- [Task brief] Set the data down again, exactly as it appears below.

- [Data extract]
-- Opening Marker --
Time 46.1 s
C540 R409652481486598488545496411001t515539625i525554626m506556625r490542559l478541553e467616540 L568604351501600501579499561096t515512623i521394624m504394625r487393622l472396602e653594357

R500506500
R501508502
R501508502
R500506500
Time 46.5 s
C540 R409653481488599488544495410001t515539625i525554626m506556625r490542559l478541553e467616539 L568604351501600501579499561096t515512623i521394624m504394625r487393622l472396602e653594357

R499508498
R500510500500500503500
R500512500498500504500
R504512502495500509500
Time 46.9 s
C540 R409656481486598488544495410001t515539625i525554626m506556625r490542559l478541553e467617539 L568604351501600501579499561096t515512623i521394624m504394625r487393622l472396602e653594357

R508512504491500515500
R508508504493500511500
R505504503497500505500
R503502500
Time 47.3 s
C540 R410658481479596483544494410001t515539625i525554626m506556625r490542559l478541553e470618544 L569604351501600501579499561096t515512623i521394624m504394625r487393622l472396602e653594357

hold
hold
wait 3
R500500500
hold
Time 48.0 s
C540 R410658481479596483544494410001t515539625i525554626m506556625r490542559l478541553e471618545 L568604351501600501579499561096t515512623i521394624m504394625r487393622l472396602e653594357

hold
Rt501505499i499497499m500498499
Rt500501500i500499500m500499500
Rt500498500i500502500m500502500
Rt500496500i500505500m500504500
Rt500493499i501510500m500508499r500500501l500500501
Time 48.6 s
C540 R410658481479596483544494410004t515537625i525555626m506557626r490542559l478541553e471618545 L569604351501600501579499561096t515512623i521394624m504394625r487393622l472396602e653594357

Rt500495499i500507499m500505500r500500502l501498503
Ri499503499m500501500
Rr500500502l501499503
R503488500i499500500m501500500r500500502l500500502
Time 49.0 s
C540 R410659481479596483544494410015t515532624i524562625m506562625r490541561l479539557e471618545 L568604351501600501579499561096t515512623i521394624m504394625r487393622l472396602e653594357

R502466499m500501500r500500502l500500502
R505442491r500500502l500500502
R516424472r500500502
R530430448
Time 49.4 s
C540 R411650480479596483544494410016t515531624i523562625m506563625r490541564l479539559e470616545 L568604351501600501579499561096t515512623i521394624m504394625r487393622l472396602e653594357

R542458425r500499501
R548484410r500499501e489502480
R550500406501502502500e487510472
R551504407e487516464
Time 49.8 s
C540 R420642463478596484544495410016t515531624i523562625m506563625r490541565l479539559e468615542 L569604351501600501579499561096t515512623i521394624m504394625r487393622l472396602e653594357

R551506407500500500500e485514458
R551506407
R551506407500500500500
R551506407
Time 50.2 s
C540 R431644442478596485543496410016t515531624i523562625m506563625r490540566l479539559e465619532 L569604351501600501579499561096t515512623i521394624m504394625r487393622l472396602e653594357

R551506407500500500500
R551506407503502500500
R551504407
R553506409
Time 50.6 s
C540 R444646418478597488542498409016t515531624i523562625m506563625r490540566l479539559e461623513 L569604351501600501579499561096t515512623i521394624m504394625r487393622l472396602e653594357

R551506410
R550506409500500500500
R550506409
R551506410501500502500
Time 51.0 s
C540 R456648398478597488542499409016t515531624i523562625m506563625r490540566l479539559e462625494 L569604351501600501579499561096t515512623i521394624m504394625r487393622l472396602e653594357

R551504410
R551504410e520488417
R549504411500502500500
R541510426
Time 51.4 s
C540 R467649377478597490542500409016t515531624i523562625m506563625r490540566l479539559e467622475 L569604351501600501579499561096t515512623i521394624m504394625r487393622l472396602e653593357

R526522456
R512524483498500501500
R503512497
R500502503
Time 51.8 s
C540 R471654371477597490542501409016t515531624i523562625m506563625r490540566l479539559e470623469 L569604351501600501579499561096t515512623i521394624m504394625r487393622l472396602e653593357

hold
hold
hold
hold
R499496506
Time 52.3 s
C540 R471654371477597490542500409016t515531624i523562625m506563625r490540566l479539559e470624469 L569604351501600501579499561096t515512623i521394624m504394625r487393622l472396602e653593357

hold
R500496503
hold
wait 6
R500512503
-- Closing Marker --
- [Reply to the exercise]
Time 46.1 s
C540 R409652481486598488545496411001t515539625i525554626m506556625r490542559l478541553e467616540 L568604351501600501579499561096t515512623i521394624m504394625r487393622l472396602e653594357

R500506500
R501508502
R501508502
R500506500
Time 46.5 s
C540 R409653481488599488544495410001t515539625i525554626m506556625r490542559l478541553e467616539 L568604351501600501579499561096t515512623i521394624m504394625r487393622l472396602e653594357

R499508498
R500510500500500503500
R500512500498500504500
R504512502495500509500
Time 46.9 s
C540 R409656481486598488544495410001t515539625i525554626m506556625r490542559l478541553e467617539 L568604351501600501579499561096t515512623i521394624m504394625r487393622l472396602e653594357

R508512504491500515500
R508508504493500511500
R505504503497500505500
R503502500
Time 47.3 s
C540 R410658481479596483544494410001t515539625i525554626m506556625r490542559l478541553e470618544 L569604351501600501579499561096t515512623i521394624m504394625r487393622l472396602e653594357

hold
hold
wait 3
R500500500
hold
Time 48.0 s
C540 R410658481479596483544494410001t515539625i525554626m506556625r490542559l478541553e471618545 L568604351501600501579499561096t515512623i521394624m504394625r487393622l472396602e653594357

hold
Rt501505499i499497499m500498499
Rt500501500i500499500m500499500
Rt500498500i500502500m500502500
Rt500496500i500505500m500504500
Rt500493499i501510500m500508499r500500501l500500501
Time 48.6 s
C540 R410658481479596483544494410004t515537625i525555626m506557626r490542559l478541553e471618545 L569604351501600501579499561096t515512623i521394624m504394625r487393622l472396602e653594357

Rt500495499i500507499m500505500r500500502l501498503
Ri499503499m500501500
Rr500500502l501499503
R503488500i499500500m501500500r500500502l500500502
Time 49.0 s
C540 R410659481479596483544494410015t515532624i524562625m506562625r490541561l479539557e471618545 L568604351501600501579499561096t515512623i521394624m504394625r487393622l472396602e653594357

R502466499m500501500r500500502l500500502
R505442491r500500502l500500502
R516424472r500500502
R530430448
Time 49.4 s
C540 R411650480479596483544494410016t515531624i523562625m506563625r490541564l479539559e470616545 L568604351501600501579499561096t515512623i521394624m504394625r487393622l472396602e653594357

R542458425r500499501
R548484410r500499501e489502480
R550500406501502502500e487510472
R551504407e487516464
Time 49.8 s
C540 R420642463478596484544495410016t515531624i523562625m506563625r490541565l479539559e468615542 L569604351501600501579499561096t515512623i521394624m504394625r487393622l472396602e653594357

R551506407500500500500e485514458
R551506407
R551506407500500500500
R551506407
Time 50.2 s
C540 R431644442478596485543496410016t515531624i523562625m506563625r490540566l479539559e465619532 L569604351501600501579499561096t515512623i521394624m504394625r487393622l472396602e653594357

R551506407500500500500
R551506407503502500500
R551504407
R553506409
Time 50.6 s
C540 R444646418478597488542498409016t515531624i523562625m506563625r490540566l479539559e461623513 L569604351501600501579499561096t515512623i521394624m504394625r487393622l472396602e653594357

R551506410
R550506409500500500500
R550506409
R551506410501500502500
Time 51.0 s
C540 R456648398478597488542499409016t515531624i523562625m506563625r490540566l479539559e462625494 L569604351501600501579499561096t515512623i521394624m504394625r487393622l472396602e653594357

R551504410
R551504410e520488417
R549504411500502500500
R541510426
Time 51.4 s
C540 R467649377478597490542500409016t515531624i523562625m506563625r490540566l479539559e467622475 L569604351501600501579499561096t515512623i521394624m504394625r487393622l472396602e653593357

R526522456
R512524483498500501500
R503512497
R500502503
Time 51.8 s
C540 R471654371477597490542501409016t515531624i523562625m506563625r490540566l479539559e470623469 L569604351501600501579499561096t515512623i521394624m504394625r487393622l472396602e653593357

hold
hold
hold
hold
R499496506
Time 52.3 s
C540 R471654371477597490542500409016t515531624i523562625m506563625r490540566l479539559e470624469 L569604351501600501579499561096t515512623i521394624m504394625r487393622l472396602e653593357

hold
R500496503
hold
wait 6
R500512503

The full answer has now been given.